もしかすると実際に見えている世界や聞こえている音さえも、人によって微妙に違うのかもしれません。

多くの人では、大人になるにつれ五感も専門性が決まり、1つの感覚受容期が1つの感覚を担当しています。
ところが、中には完全には担当が分かれていない人たちもいます。それが共感覚と呼ばれるものです。
これは、持っていない人からすると、とても不思議な感覚です。

私がその存在を初めて知ったのは、11年ほど前です。共感覚を持つ数学者ダニエル・タメットが書いた「ぼくには数字が風景に見える」というタイトルの本を本屋で見かけたのです。共感覚を持ち合わせていない私にとっては、このタイトルからしてまったく意味不明でした。

共感覚というのは、この本の題名にもあるように数字が色に見えたり、単語に味を感じたり、味が見えたり、音楽に色が見えたりと視覚、聴覚、触覚、味覚、嗅覚といった感覚が混ざり合ってしまう状態をいいます。
といっても、共感覚のない人にはピンと来ないですよね。

でも、持っていない人からすると不思議な共感覚、実は赤ちゃんのときにはみんな持っていたのではないかともいわれています。
というのも、最近の研究の結果から光や分子、音波などあらゆる刺激はもともと2つ以上の感覚で認知される可能性があるらしいのです。

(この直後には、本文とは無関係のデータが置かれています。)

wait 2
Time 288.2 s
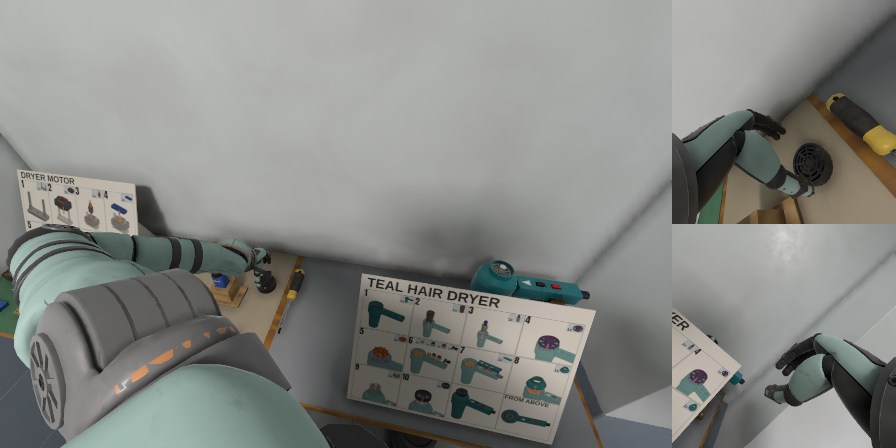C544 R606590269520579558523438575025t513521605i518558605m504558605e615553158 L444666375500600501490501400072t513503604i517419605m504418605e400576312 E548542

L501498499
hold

つまり、目から入ってきた光の刺激から映像を見るだけでなく、音を聞いたり、肌で感じたりすることができていた可能性あるということです。

ただ、脳の成長に伴って、よく使う経路は発達し、使わない経路は廃れていきます。その結果として、視覚刺激に反応するよう領域は音によって反応することは少なくなり、ますます視覚情報のみが届くようになるというわけです。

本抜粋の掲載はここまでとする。